Clap-weed

Scientific classification
- Kingdom: Plantae
- Clade: Tracheophytes
- Clade: Gymnospermae
- Division: Gnetophyta
- Class: Gnetopsida
- Order: Ephedrales
- Family: Ephedraceae
- Genus: Ephedra
- Species: E. pedunculata
- Binomial name: Ephedra pedunculata Engelm. ex S. Watson

= Ephedra pedunculata =

- Genus: Ephedra
- Species: pedunculata
- Authority: Engelm. ex S. Watson

Species of seed-bearing shrub

Ephedra pedunculata, common name vine Mormon tea or Comida de Vívora, is a plant species native to southern Texas and to Mexico as far south as Zacatecas. It grows in sandy or rocky slopes and outcrops.

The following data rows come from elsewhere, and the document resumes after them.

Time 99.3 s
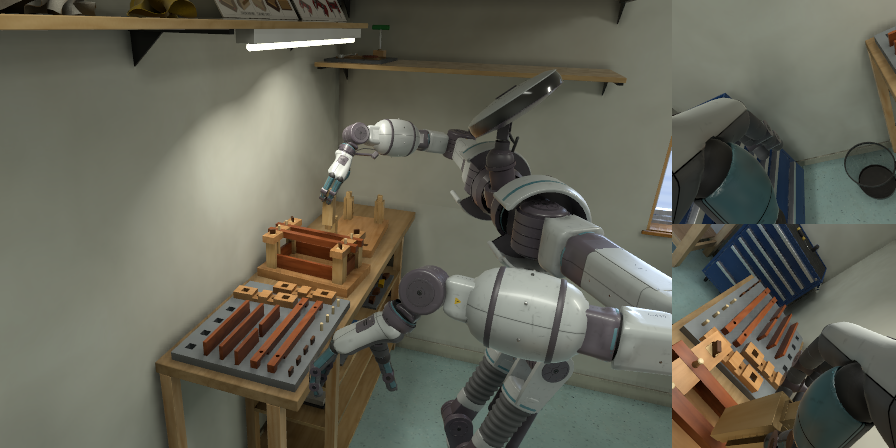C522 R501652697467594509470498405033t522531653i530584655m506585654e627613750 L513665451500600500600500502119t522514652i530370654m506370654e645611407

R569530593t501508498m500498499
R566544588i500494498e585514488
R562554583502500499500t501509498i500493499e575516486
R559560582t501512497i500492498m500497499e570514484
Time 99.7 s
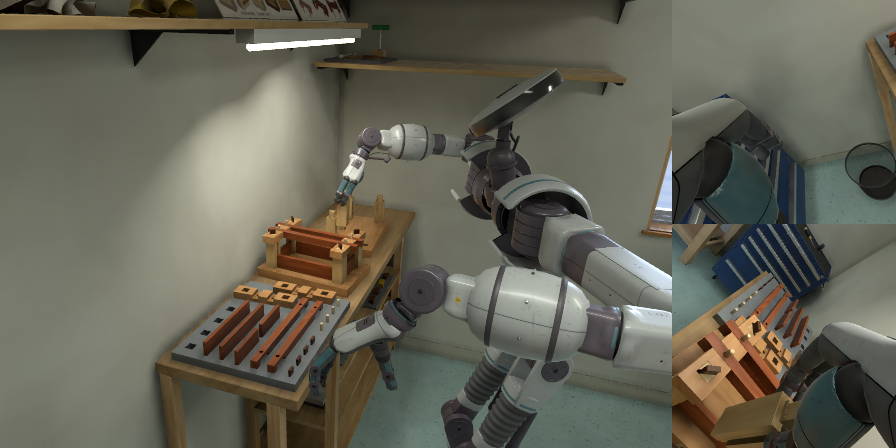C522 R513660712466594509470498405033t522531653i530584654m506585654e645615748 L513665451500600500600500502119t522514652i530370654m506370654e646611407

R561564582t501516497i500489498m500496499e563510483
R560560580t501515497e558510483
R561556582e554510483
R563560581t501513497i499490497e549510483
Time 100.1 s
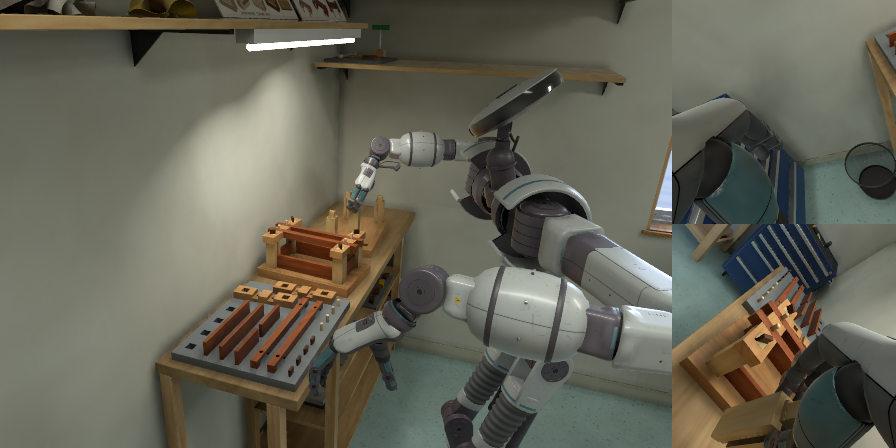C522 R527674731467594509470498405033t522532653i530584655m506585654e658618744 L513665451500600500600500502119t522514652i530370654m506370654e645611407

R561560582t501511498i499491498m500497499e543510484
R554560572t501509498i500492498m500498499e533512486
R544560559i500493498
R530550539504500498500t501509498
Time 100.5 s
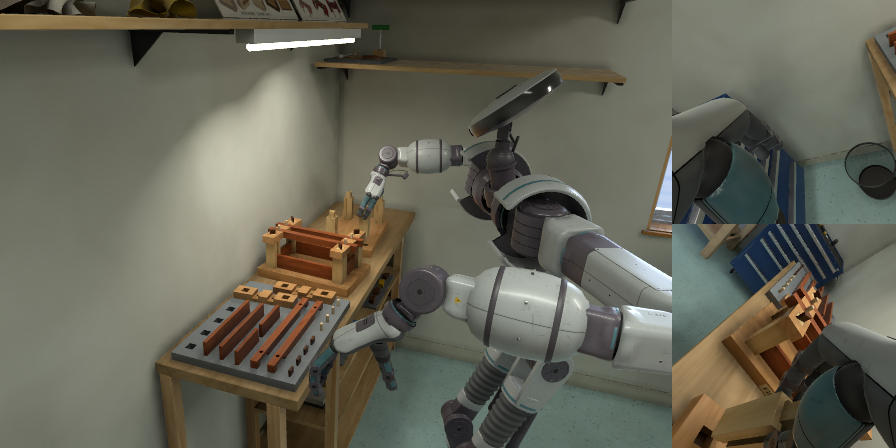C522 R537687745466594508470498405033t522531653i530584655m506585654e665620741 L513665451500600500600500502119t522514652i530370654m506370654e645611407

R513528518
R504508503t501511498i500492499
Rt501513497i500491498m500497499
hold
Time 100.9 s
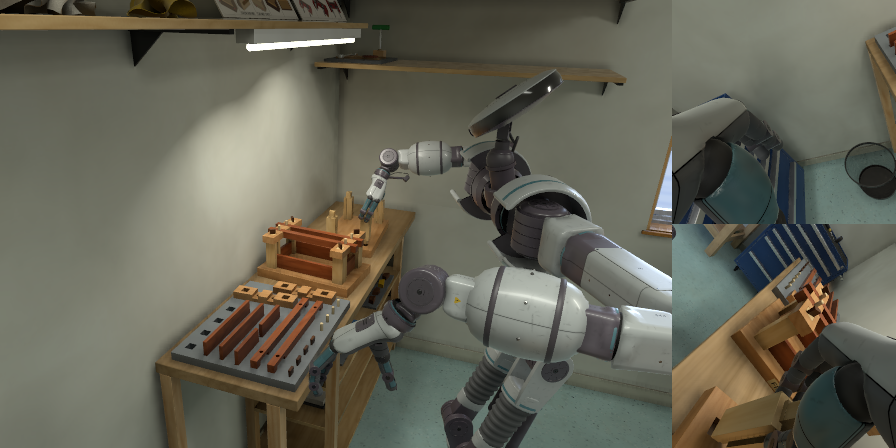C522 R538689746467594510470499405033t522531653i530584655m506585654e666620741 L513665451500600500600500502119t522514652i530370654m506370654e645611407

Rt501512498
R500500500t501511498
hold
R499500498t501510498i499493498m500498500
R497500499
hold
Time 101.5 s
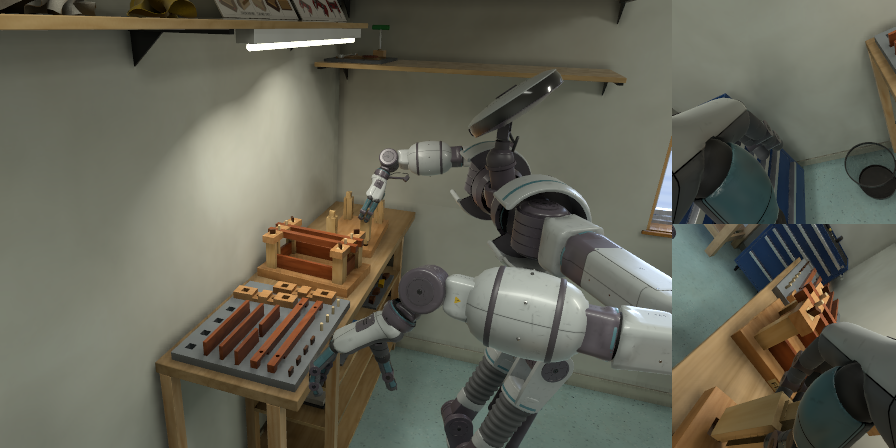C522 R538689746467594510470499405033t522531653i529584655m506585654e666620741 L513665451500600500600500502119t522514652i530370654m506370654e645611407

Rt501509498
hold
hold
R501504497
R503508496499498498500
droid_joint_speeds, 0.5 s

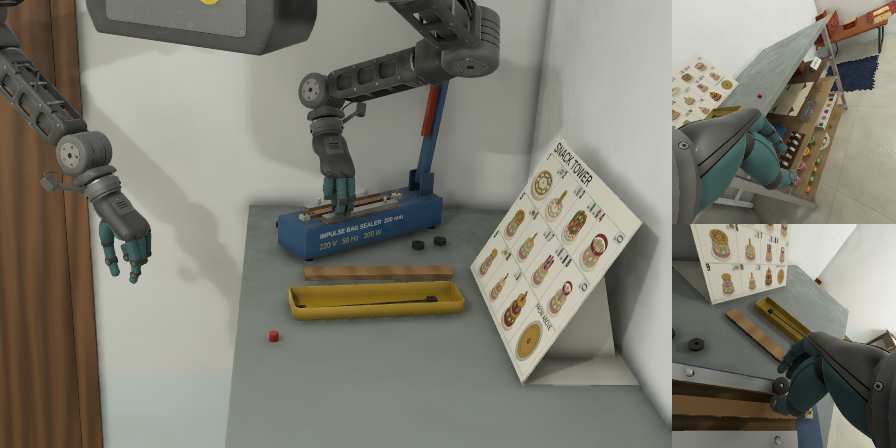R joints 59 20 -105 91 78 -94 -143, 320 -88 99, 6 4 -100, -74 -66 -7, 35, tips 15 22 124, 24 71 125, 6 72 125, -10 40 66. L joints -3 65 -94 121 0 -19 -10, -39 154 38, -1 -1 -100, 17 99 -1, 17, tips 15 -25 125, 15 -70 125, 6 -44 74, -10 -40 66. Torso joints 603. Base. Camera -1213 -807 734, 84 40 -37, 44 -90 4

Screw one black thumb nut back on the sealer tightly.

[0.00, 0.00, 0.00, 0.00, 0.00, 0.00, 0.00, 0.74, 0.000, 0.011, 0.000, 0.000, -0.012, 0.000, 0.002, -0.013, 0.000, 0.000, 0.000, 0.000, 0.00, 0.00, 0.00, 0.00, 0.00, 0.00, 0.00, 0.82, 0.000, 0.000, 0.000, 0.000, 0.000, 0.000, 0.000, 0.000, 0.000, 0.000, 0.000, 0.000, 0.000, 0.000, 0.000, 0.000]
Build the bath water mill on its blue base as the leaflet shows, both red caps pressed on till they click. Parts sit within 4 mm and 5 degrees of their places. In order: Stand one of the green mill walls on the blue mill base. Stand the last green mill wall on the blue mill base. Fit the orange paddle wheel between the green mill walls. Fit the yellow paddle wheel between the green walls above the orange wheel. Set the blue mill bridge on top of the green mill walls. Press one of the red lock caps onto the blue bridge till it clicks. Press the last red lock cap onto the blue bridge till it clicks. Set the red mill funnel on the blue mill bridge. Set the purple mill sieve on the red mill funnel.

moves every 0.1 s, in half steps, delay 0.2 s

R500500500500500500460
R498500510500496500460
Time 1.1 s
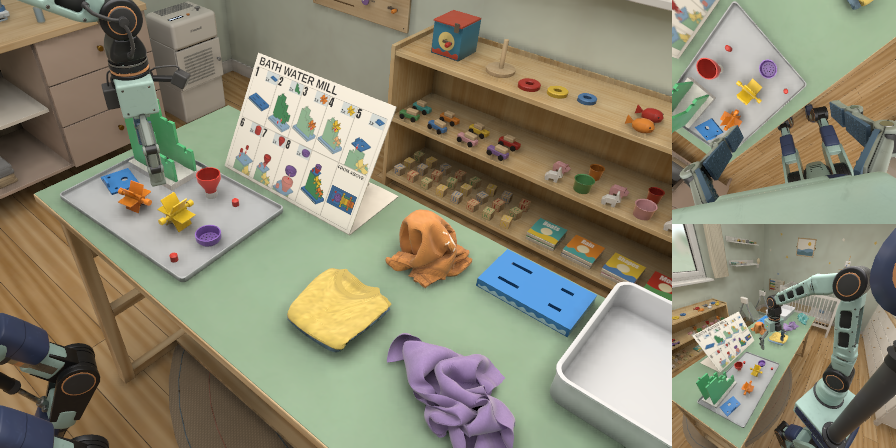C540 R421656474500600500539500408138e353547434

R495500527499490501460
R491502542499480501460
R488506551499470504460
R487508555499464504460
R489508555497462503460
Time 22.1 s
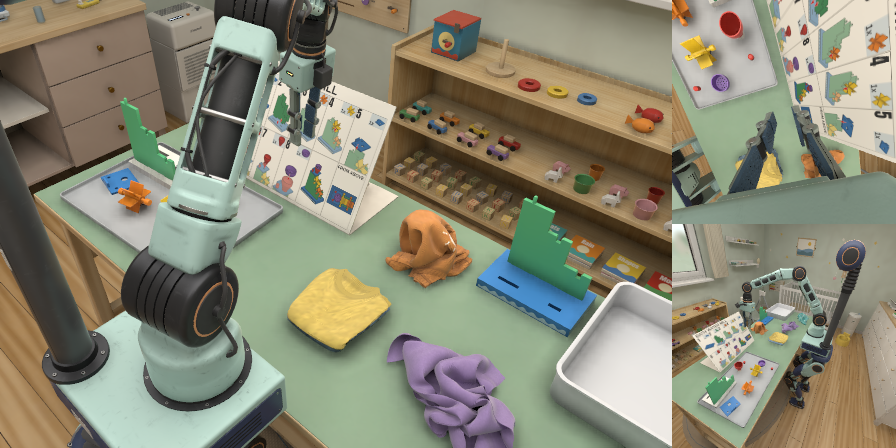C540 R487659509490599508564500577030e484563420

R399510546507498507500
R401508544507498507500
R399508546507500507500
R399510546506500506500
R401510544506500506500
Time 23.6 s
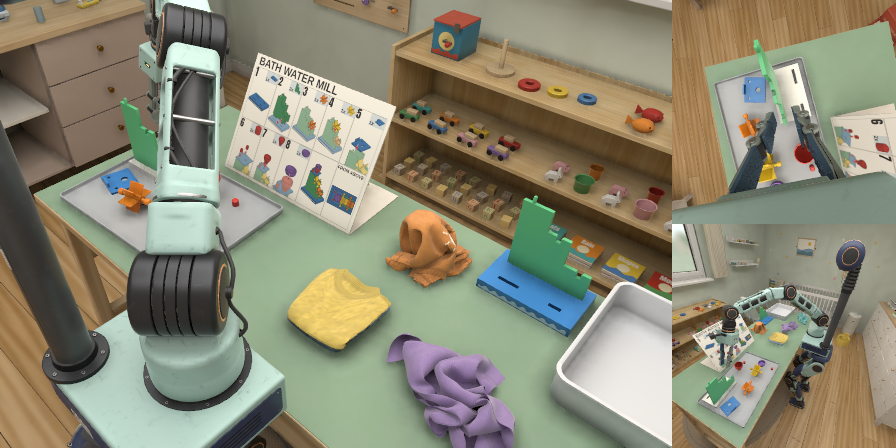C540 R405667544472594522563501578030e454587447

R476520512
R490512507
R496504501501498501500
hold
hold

Most species of Ephedra (called "Mormon tea") are shrubs, but Ephedra pedunculata is a trailing or clambering woody vine up to 7 m long. Bark is gray, becoming cracked with age. Leaves are opposite, up to 3 mm long. Microsporangial (pollen-producing cones) are 1–2 mm long, compared to less than 1 mm in many other species. Seed cones are 6–10 mm long, each containing 2 ellipsoid seeds 4–10 mm long.

This plant is also rich in flavonoids, which is used in a variety of nutraceutical, pharmaceutical and cosmetic applications.